De los diez pasos que debían darse para llegar a ser un gran actor, los dos principales los siguieron al pie de la letra Pablo Iglesias y Pablo Casado: hicieron suyo al personaje que representaban en el Congreso y le trasladaron a éste su propia verdad. Por eso triunfaron frente al resto de protagonistas de la obra en varios actos: Investidura.

Ninguno de los dos ha pasado -que se sepa- por el Actor's Studio de Nueva York, pero las enseñanzs básicas que Lee Strasberg trasladó a Marlon Brando, a James Dean, a Marilyn Monroe o a Jane Fonda -y que estableció el ruso Konstantin Stanislawaski hace cien años desde Moscú- las han aprendido a base de ver mucho cine y un poco bastante de teatro, ya sea en la Gran Via madrileña o en el Broadway de Manhattan.

Es casi imposible de separar al ciudadano Pablo Iglesias del actor político Pablo Iglesias. La verdad del líder de Podemos la asume el actor que lo encarna y, a su vez, traslada al personaje su propia verdad como hombre que ha nacido y vive desde la izquierda. Sin fisuras durante su media hora de aparición sobre el escenario del Congreso supo imprimir el tono adecuado a cada escena hasta terminar con un esplendoroso y explosivo final. Rompió todos los secretos de las negociaciones, expuso ante millones de espectadores las miserias de los grandes sillones y dejó al protagonista principal de la obra oscurecido y pidiendo a gritos un cambio de escena y de actor al que darle la réplica.

El secundario de lujo que era y es -por ahora y a la espera de futuras obras electorales- Pablo Casado, que ha logrado imprimir a un personaje tan difícil como el suyo la credibilidad que le faltaba cuando hace un año tuvo que aceptar deprisa y corriendo el papel que abandonó Mariano Rajoy sin muchas explicaciones.

Rivera, el más aspirante de todos los aspirantes a encabezar el elenco de los adversarios del protagonista, fracasó

El presidente del PP se ha despojado de los artificios de los primeros meses, de ese impulso de querer ocupar un escenario demasiado grande y de intentar representar varios papeles al mismo tiempo, lo que le llevó a que el público -el suyo y el del resto de los españoles- le viera actuar más en plan de comedia ligera y apta para todos los públicos, que en el drama -con toques de humor como exige todo buen guión de novela negra- en el que se desenvuelve su partido.

El más aspirante de todos los aspirantes a encabezar el elenco de los adversarios del protagonista fracasó. Albert Rivera puso a su personaje por encima de él, le dejó que le dominara, que le arrastrara con su lenguaje y la credibilidad se esfumó delante de todos los espectadores, de los que se sentaban en el hemiciclo y de los que seguían cada capítulo por televisión. Resultó tan impostado, con tanta ausencia de frescura y de verdad en su papel que, cuando él mismo se dio cuenta e intentó rectificar reclamando un futuro a sus admiradores/votantes, era tarde. Su telón se lo había bajado aquel al que intentó acorralar en el escenario sin conseguirlo.

Y Santiago Abascal, al que le faltan tables y recursos. Ha asumido su propio personaje, que le lleva al histrionismo con suma facilidad. Consigue buenas frases, pese a su imitación del vasco Anasagasti, pero el tono declamativo y el texto que le han preparado más parece propio de una tragedia griega como Las suplicantes de Esquilo que de un drama moderno como el que se ha representado en el Congreso.

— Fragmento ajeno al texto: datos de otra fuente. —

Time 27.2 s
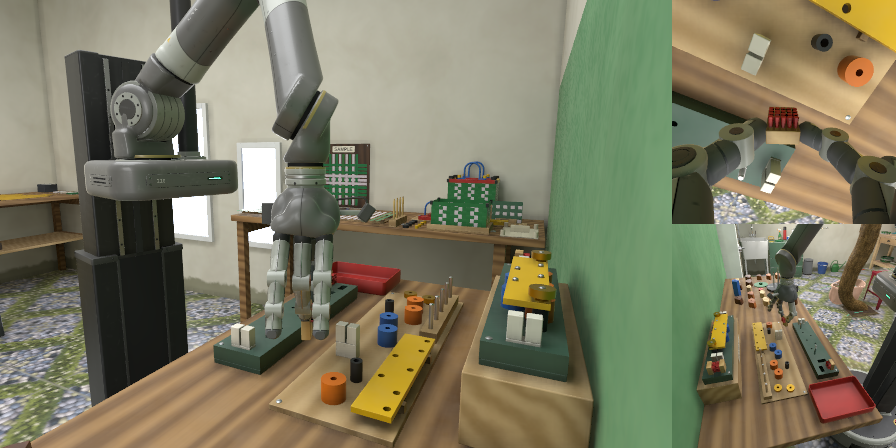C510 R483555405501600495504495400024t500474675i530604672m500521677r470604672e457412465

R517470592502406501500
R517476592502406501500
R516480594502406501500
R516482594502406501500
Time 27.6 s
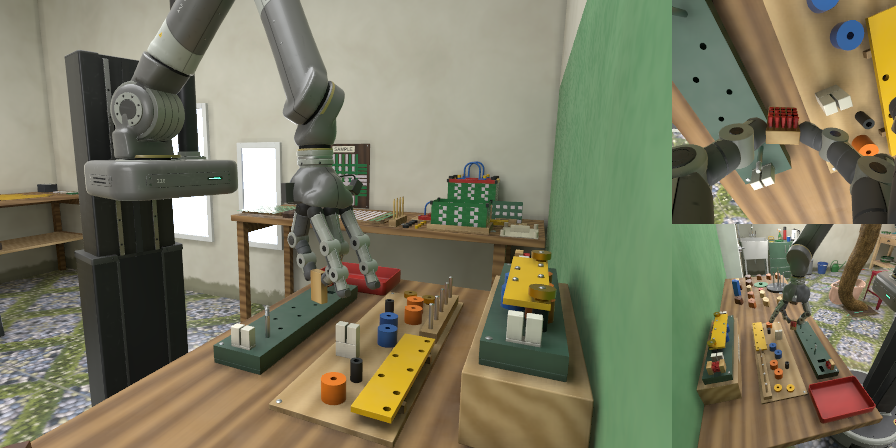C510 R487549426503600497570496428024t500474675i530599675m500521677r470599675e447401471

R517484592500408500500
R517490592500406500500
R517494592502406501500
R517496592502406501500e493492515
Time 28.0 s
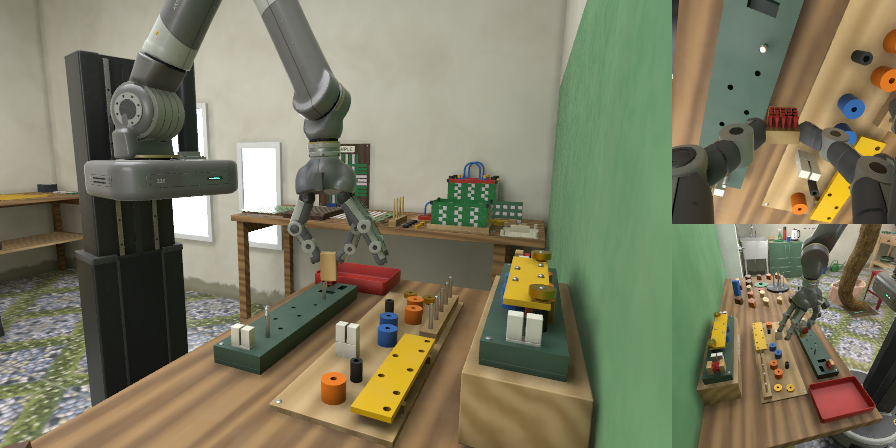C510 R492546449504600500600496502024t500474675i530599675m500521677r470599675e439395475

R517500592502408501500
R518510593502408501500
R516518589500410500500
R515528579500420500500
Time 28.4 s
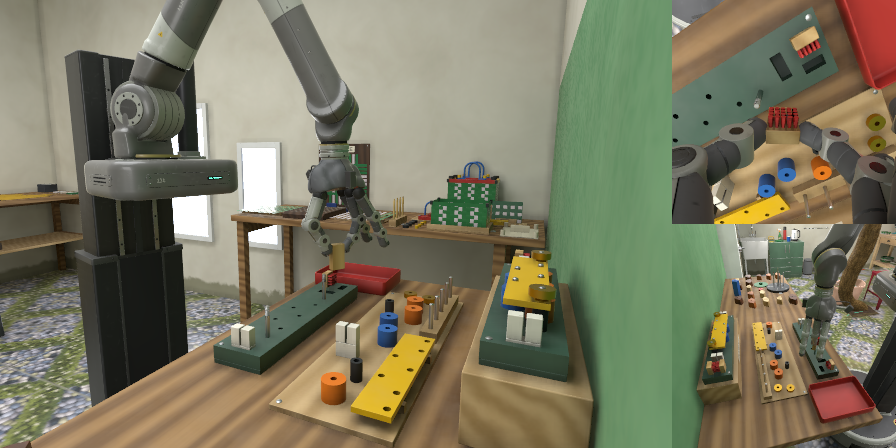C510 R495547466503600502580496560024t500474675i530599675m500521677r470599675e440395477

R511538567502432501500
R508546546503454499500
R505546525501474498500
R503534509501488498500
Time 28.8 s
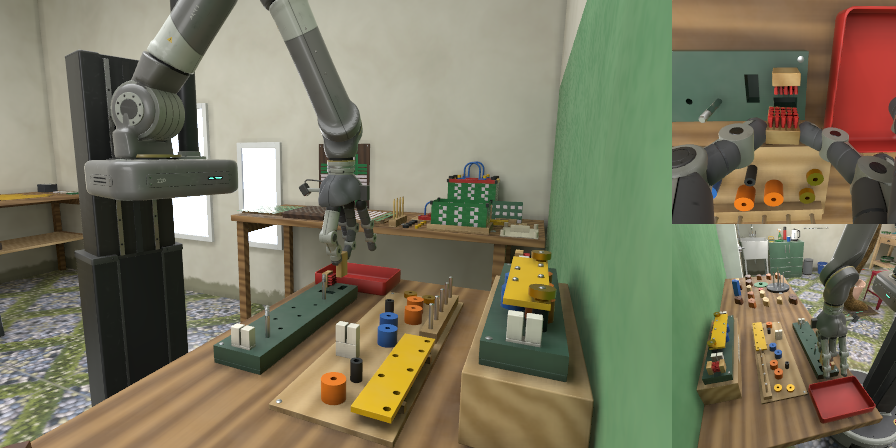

Del resto de los protagonistas de la obra cabe decir que Gabriel Rufián estuvo aseado e incluso por momentos creíble y eficaz en su papel; que Aitor Esteban mantuvo con sobriedad el papel de vasco que siempre les ha tocado representar a sus antecesores; y que aquellos que como Joan Baldoví o Laura Borrás tenían apenas una frase, la dijeron sin mucha convicción e hicieron un discreto mutis hacia sus escaños.